STUPEUR : ce serait cette chute qui, en une fraction de seconde, aurait engendré tout le scénario? Comment serait-ce possible? Que le contenu du scénario (en l’occurrence celui de la guillotine) puisse être ou non porteur de sens n’est pas ici la question. Ce qui importe : pendant les quinze ou vingt minutes de sommeil paradoxal qui viennent de s’écouler, quelque chose se passait bien dans votre cerveau, mais ce n’était pas un rêve et il n’était pas question de Révolution. Mais alors quoi?
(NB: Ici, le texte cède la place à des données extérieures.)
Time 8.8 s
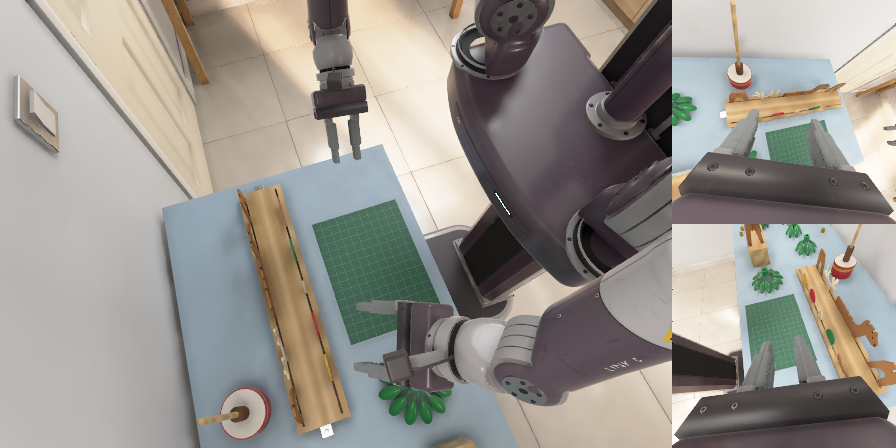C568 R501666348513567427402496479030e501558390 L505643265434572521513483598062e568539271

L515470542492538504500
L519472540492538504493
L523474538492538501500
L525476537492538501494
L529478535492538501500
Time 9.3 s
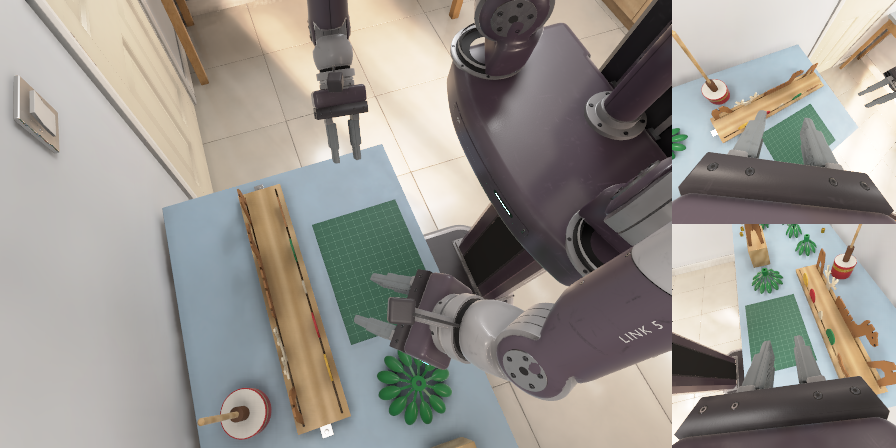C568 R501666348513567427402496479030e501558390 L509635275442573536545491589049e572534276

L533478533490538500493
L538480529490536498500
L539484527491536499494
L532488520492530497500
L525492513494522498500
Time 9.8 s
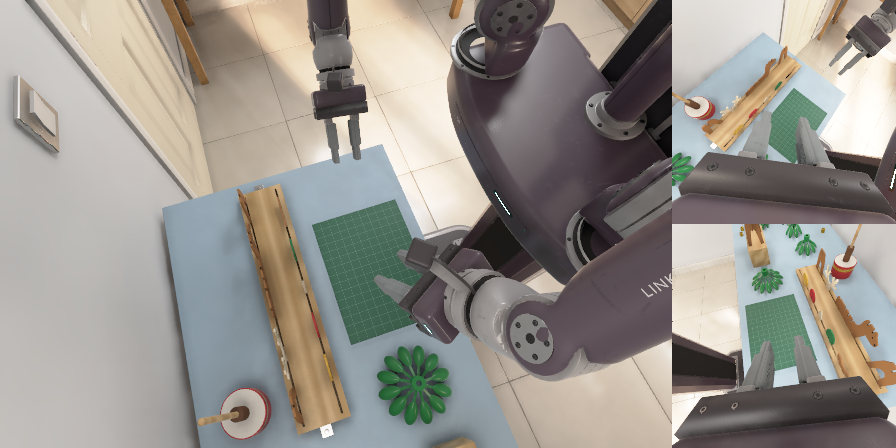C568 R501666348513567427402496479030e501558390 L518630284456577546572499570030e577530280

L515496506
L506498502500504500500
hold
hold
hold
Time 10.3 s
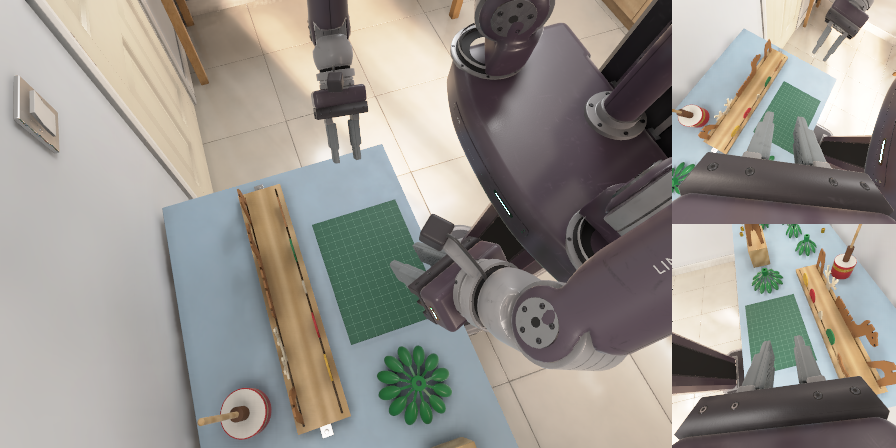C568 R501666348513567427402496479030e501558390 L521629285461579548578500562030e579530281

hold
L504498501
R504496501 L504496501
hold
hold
Qui peut le dire?
Pendant le sommeil paradoxal, le cerveau libéré du contrôle conscient remodèle les réseaux neuronaux … à sa guise
Les neurologues croient aujourd’hui que pendant le sommeil paradoxal, le cerveau, libéré du contrôle conscient exercé par les lobes frontaux du néocortex, remodèle tout à sa guise les réseaux neuronaux. Ce remodelage a toutes sortes de répercussions somatiques : musculaires, digestives, hormonales, respiratoires et des effets psychiques. À quoi ressemblait ce remodelage? On ne peut pas vraiment le dire. Tout ce à quoi nous avons accès, c’est à la traduction qu’en a faite notre moi conscient à la dernière seconde, c’est-à-dire à l’instant où le tableau nous est tombé dessus.
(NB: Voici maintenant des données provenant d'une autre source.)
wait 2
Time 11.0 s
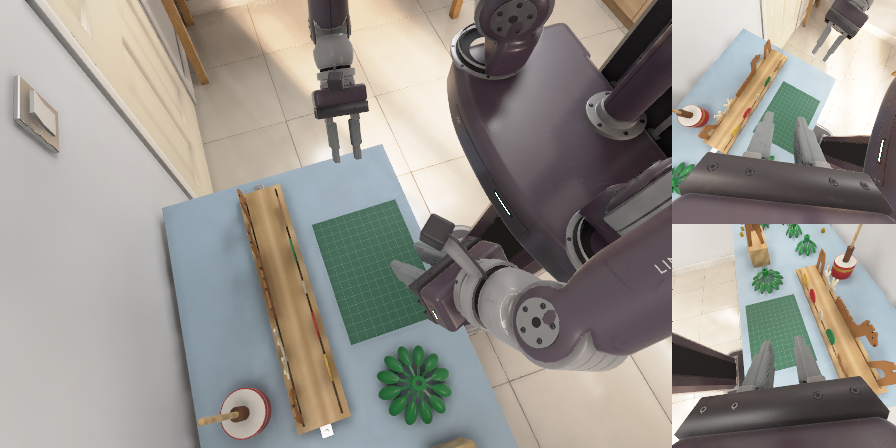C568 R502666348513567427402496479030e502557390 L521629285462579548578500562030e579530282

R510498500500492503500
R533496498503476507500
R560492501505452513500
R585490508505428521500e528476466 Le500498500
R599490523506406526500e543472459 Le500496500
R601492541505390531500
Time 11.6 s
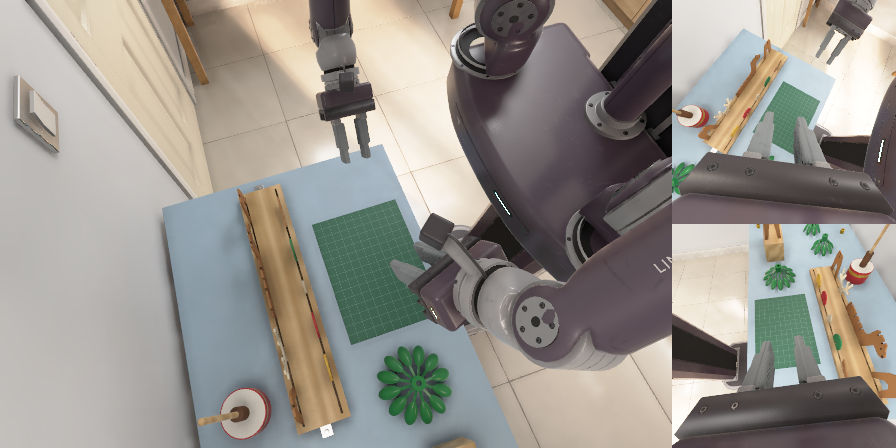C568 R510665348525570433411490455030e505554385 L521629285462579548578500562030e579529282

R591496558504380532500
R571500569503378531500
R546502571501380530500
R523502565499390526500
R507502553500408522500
Ainsi, s’adaptant en un éclair à ce contexte accidentel, à l’instant du réveil, le cerveau a transposé le travail non conscient du remodelage (le «fonctionnement par défaut» du Pr Mazoyer) en un contenu cognitif explicite : une scène de la Révolution française!
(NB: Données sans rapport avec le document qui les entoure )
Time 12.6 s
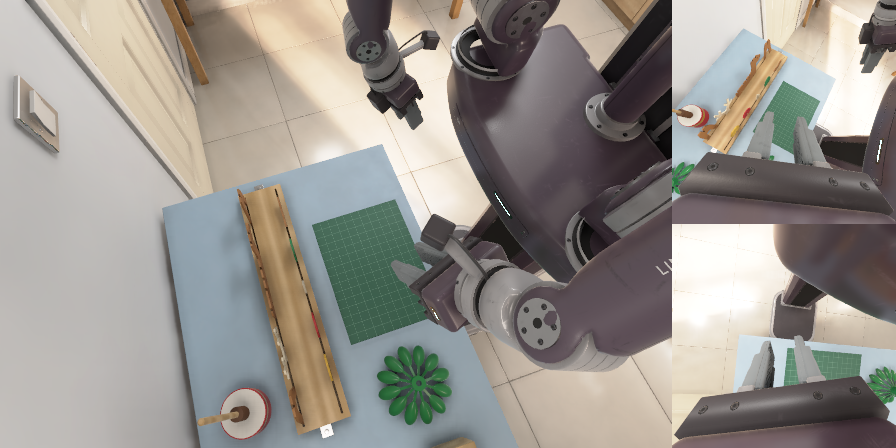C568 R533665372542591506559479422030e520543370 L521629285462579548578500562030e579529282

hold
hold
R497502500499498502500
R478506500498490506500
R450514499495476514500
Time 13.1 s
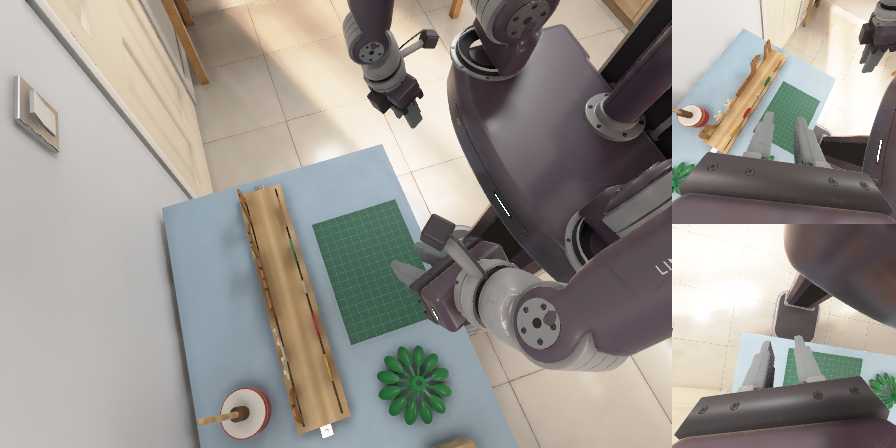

Toutefois, la chute du tableau n’est là que pour faciliter notre compréhension d’un processus auquel, selon Jean-Pol Tassin, tous nos rêves obéissent. Voici une illustration parfaite de notre difficulté à nous figurer ce qui se passe réellement dans notre crâne : l’illusion serait de croire qu’il suffirait d’en observer les «outputs», autrement dit tout ce qui en sort – chimiquement sous forme de molécules, électriquement sous forme de tracés encéphalographiques, subjectivement sous forme de récit – pour pouvoir appréhender la logique interne, le langage, bref, le fonctionnement effectif de notre cerveau.
Le rôle des neuromédiateurs
La spécialité de Jean-Pol Tossin est la neurobiologie de l’addiction.
La cocaïne, l’héroïne, les amphétamines, la morphine, le cannabis, mais aussi le tabac et l’alcool, envoient dans nos neurones, via le système sanguin, des molécules qui s’immiscent dans le fonctionnement des synapses. Ces nano-espaces entre les cellules nerveuses abritent les allers-retours ultrasophistiqués de la bonne centaine de neuromédiateurs existants, de l’adrénaline à la sérotonine, de l’acétylcholine à la dopamine, qui modulent tous nos états intérieurs, pulsions, émotions, décisions, inhibitions, sentiments et états d’âme. Des drogues différentes exercent différents types d’influence, aussi bien sur les vésicules qui libèrent ces neuromédiateurs depuis la membrane du neurone amont que sur les récepteurs qui les accueillent à la surface du neurone aval – ou qui les recapturent dans la cellule de départ. MAIS, le résultat est toujours le même : l’effet de toutes les drogues est de libérer de la dopamine. Celle-ci vient stimuler artificiellement le «circuit de la récompense» qui, dans le cerveau, nous procure la sensation de plaisir – ce pour quoi l’être humain aime se droguer …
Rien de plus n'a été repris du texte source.